6. The method for analyzing bid price data for service projects according to claim 1, characterized in that: In step S3, when performing dedicated access to structured data: It directly connects to a standardized data interface to receive JSON-formatted structured data uploaded by a dedicated quotation tool, and performs data reception, unpacking, and source data recording.
7. The method for analyzing bid price data for service projects according to claim 1, characterized in that: In step S3, when performing precise verification of structured data: To address the field characteristics of JSON-formatted structured data, a three-layer validation logic is designed to comprehensively investigate data anomalies. The validation during data anomaly investigation includes field integrity verification, format compliance verification, and calculation verification.

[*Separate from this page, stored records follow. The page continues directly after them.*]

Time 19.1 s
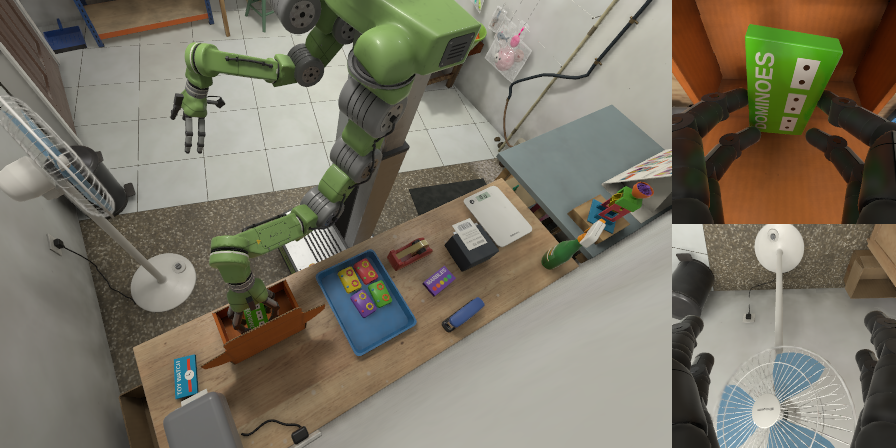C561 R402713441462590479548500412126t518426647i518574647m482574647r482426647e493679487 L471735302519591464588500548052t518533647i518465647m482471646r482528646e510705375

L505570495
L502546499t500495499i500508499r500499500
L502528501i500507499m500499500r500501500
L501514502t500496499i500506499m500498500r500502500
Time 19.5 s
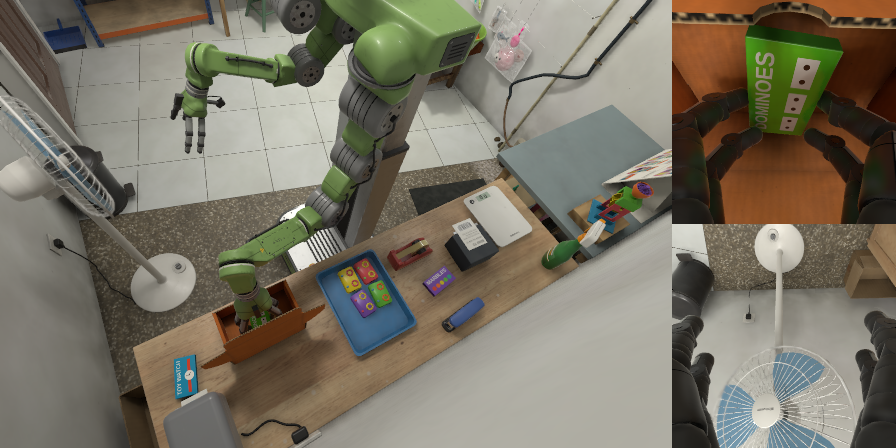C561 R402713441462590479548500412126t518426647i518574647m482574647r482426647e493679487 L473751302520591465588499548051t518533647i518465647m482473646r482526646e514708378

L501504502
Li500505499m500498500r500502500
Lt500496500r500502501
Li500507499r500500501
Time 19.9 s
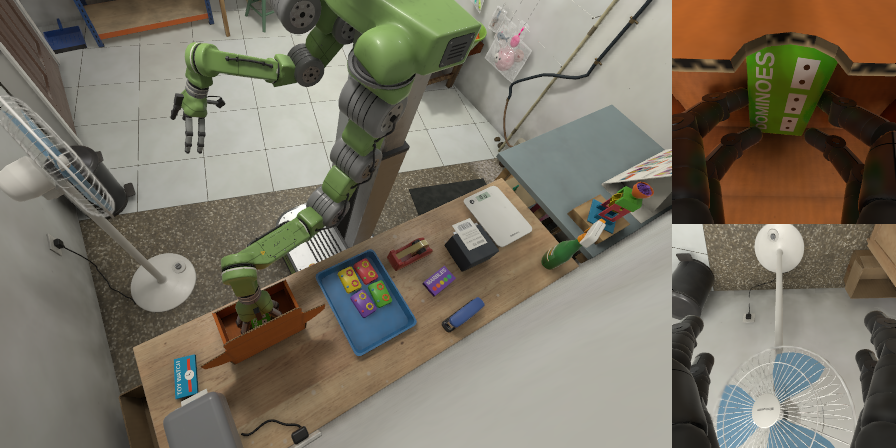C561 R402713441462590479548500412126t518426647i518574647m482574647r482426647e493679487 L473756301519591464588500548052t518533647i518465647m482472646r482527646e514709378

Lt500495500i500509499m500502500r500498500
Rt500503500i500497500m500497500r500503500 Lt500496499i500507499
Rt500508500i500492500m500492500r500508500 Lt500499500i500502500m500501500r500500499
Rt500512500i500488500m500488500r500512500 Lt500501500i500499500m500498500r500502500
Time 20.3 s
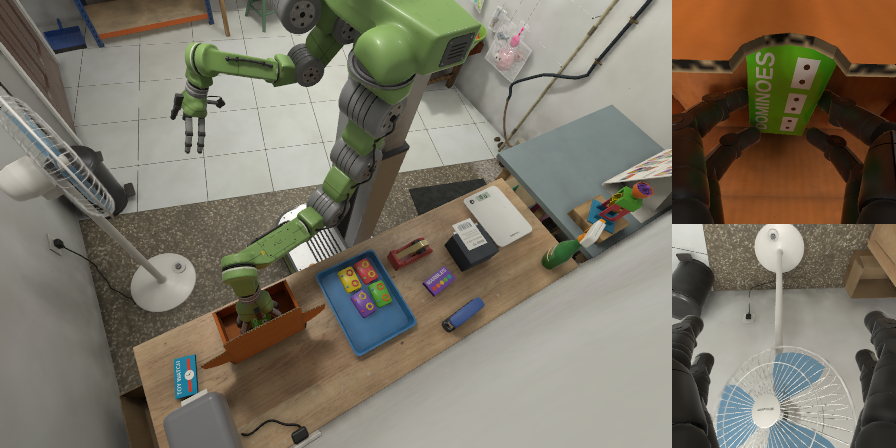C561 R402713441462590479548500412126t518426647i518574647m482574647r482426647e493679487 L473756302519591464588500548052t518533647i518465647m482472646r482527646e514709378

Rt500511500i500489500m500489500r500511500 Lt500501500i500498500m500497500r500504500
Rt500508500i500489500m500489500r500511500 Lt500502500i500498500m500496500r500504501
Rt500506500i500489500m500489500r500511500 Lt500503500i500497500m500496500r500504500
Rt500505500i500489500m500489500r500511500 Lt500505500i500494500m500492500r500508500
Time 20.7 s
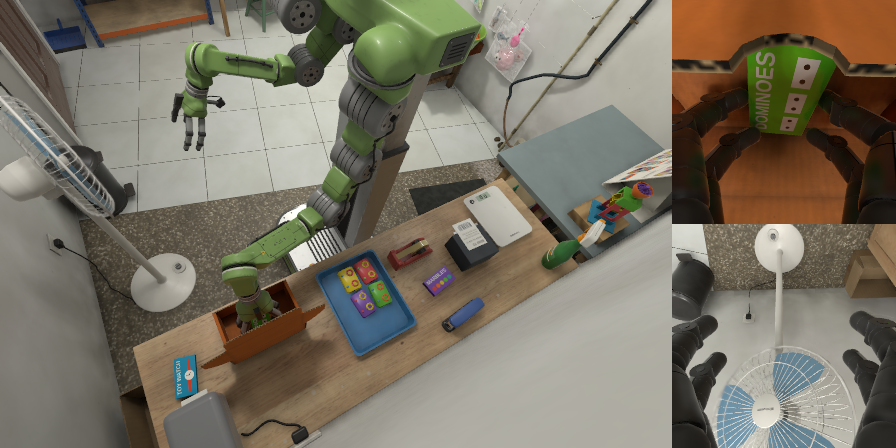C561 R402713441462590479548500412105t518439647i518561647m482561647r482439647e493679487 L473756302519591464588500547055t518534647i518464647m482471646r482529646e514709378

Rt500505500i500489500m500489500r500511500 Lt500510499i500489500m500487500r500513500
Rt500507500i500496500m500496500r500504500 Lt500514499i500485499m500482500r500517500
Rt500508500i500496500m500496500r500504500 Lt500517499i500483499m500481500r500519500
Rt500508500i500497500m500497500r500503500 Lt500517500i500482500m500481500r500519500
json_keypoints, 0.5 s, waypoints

8. The method for analyzing bid price data for service projects according to claim 1, characterized in that: In step S3, when performing structured data standardization transformation: The validated JSON structured data is standardized and optimized according to unified rules to ensure that the data is fully adapted to subsequent analysis needs. The scope of standardization includes standardization of basic information dimensions, standardization of quotation details dimensions, and standardization of service content dimensions.
9. The method for analyzing bid price data for service projects according to claim 1, characterized in that: In step S4, during the bid evaluation analysis of service project tender documents: Focusing on two core dimensions—"whether the tender documents are responsive" and "whether there are calculation errors"—and based on current mature practices, the system determines the compliance level of tender documents through standardized verification processes and quantitative validation rules. It accurately identifies various calculation deviations and logical contradictions, outputs clear bid evaluation conclusions, provides objective basis for bid evaluation, and avoids compliance risks and performance disputes.
10. The method for analyzing bid price data for service projects according to claim 1, characterized in that: In step S4, when performing the rationality analysis of the service project bid price document: Once the bid price documents pass the bid clearing analysis, the substantive price analysis can begin. Based on the characteristics of the service project, and focusing on the three core dimensions of "price reasonableness, service cost-effectiveness, and price competitiveness," an end-to-end analysis model is constructed, which includes "data preprocessing → feature engineering → model training → quantitative scoring → result output." The specific analysis includes: the three core dimensions and their sub-indicators, bid weight allocation, core algorithm design and implementation, and comprehensive scoring model algorithm.